Bitdeer's AI Pivot Drives Q4 Profitability, Masks Underlying Concerns
Event summary
- Bitdeer Technologies Group reported Q4 2025 revenue of US$224.8 million, a significant increase from US$69.0 million in Q4 2024.
- The company swung to a net profit of US$70.5 million in Q4 2025, reversing a US$531.9 million net loss in the prior year.
- Adjusted EBITDA turned positive at US$31.2 million, compared to negative US$4.32 million in Q4 2024.

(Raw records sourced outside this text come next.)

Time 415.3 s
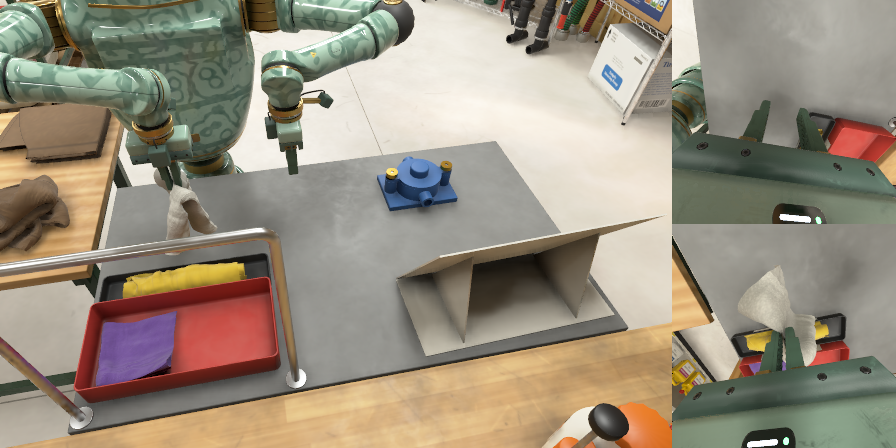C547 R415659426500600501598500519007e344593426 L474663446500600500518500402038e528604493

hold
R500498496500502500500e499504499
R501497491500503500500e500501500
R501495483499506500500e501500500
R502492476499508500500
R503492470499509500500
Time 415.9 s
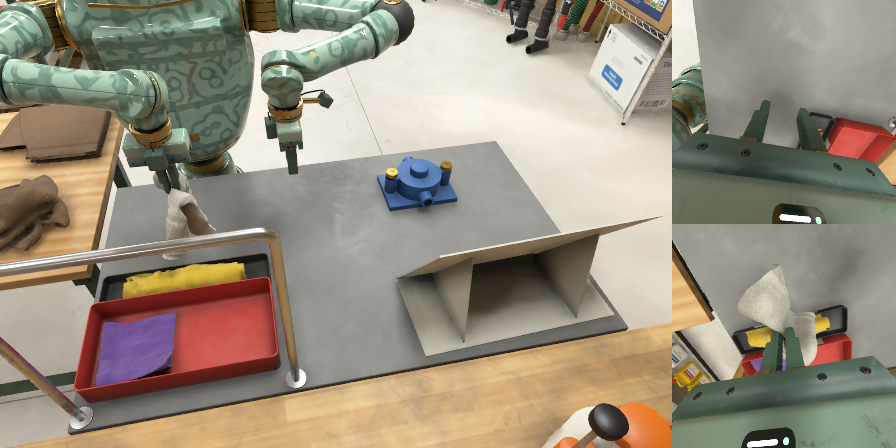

- Bitdeer is shifting its strategy towards high-performance compute infrastructure and colocation services, leveraging a 3.0 GW power portfolio.
The big picture
Bitdeer's dramatic turnaround in profitability is largely attributable to favorable cryptocurrency market conditions and a strategic pivot towards AI infrastructure. However, the company's reliance on a concentrated power portfolio and the volatility of cryptocurrency markets create significant risks. The shift towards colocation, while aiming for higher margins, introduces new dependencies on hyperscalers and exposes Bitdeer to competition from established data center operators.
What we're watching
- AI Demand
- The sustainability of Bitdeer’s AI infrastructure strategy hinges on the continued imbalance between supply and demand, and whether hyperscalers will consistently prioritize their capacity.
- Power Costs
- Rising electricity costs, as evidenced by the $46/MWh average in Q4, could erode Bitdeer’s profitability if they outpace revenue growth from AI services.
- Capital Efficiency
- Bitdeer's success in monetizing its power assets through colocation versus GPU-as-a-service will determine the long-term capital efficiency of its infrastructure investments.